Headed toward a court date with BP in early 2013, the U.S. Department of Justice is building its case that BP knew enough to have avoided the worst human-caused oil spill in history. The government points to the horrific breakdowns in safety and accountability that led to the blast as reasons to rule BP "grossly negligent" in its activity, a designation that would warrant a $4,300 fine for every barrel spilled. BP will be fined either way, but this gross negligence is the difference between $5.4 billion and $21 billion in Clean Water Act penalties.

Despite the constant stream of scientific reports showing that all is not right in the gulf, the company continues to trot out likable employee spokespeople as the front men and women in a slick propaganda campaign. They'd have you believe that the all-clear signal has been sounded along the Gulf Coast. The gulf is undergoing "a robust recovery," according to BP's court filings.

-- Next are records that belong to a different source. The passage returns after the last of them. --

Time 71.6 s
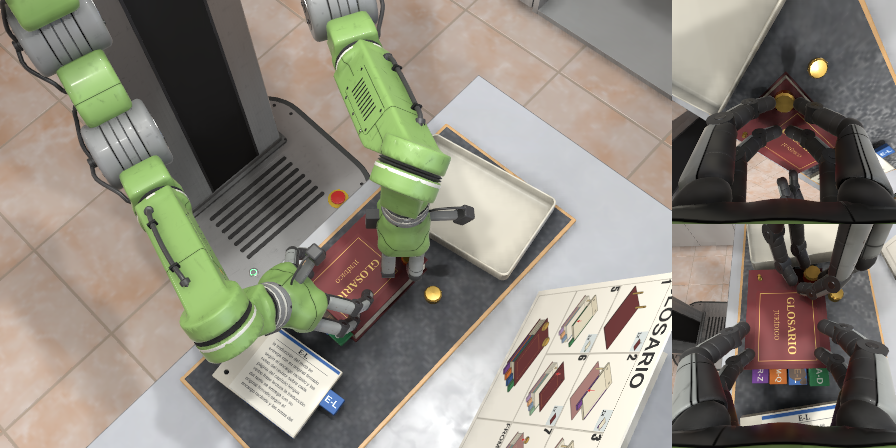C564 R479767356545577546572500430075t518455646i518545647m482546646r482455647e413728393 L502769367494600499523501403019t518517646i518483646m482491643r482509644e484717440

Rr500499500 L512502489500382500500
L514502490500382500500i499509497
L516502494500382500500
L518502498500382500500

The marketing geniuses seem to know something scientists don't. Over the past year, evidence has emerged that BP oil and the dispersants applied in unprecedented quantities have done mortal damage. The spill has killed areas of deep-sea coral, led to the deaths of bottlenose dolphins, harmed plankton (a vital link in the ocean food chain), decimated bird nesting habitat, poisoned endangered sea turtles and accelerated marsh erosion in a place where every inch of wetland is a precious barrier to sea level rise. Commercial seafood species are still in trouble. In some areas, oyster beds have yet to recover, and shrimpers are reporting shrimp without eyeballs and fish covered in red lesions.

The restoration dollars coming from BP's fines will go to repair the shattered ecosystems and communities of the gulf. This restoration will rebuild barrier islands and marshes, restoring a resilient natural ecosystem that can take care of its own.

For a regional economy so reliant on natural resources, this restoration is necessary for the bottom line. Put simply, environmental restoration is economic restoration. By restoring and protecting the gulf, we can sustain communities and create jobs.

But this all comes back to BP. In July, Congress made history by passing the RESTORE Act, a landmark law that, for the first time, dedicates the vast majority of Clean Water Act penalties back to the region where the damage was done. With 80 percent of those penalties going to Gulf Coast states for restoration thanks to the RESTORE Act, this is a big deal. So was the fact that this was the rarest of Washington actions, a bipartisan agreement.

The next step is to ensure that the Clean Water Act fines equal the unprecedented nature of this spill -- and that the money flows quickly. Whether that happens through a settlement or through a full trial, it should happen soon, and the penalties should be equal to the crime.

"Grossly negligent" just begins to describe BP's recklessness. But that's the right description when you look at the toll BP took in lives, to the local economies and to the ecosystems that will testify to the damage caused to America's Gulf Coast.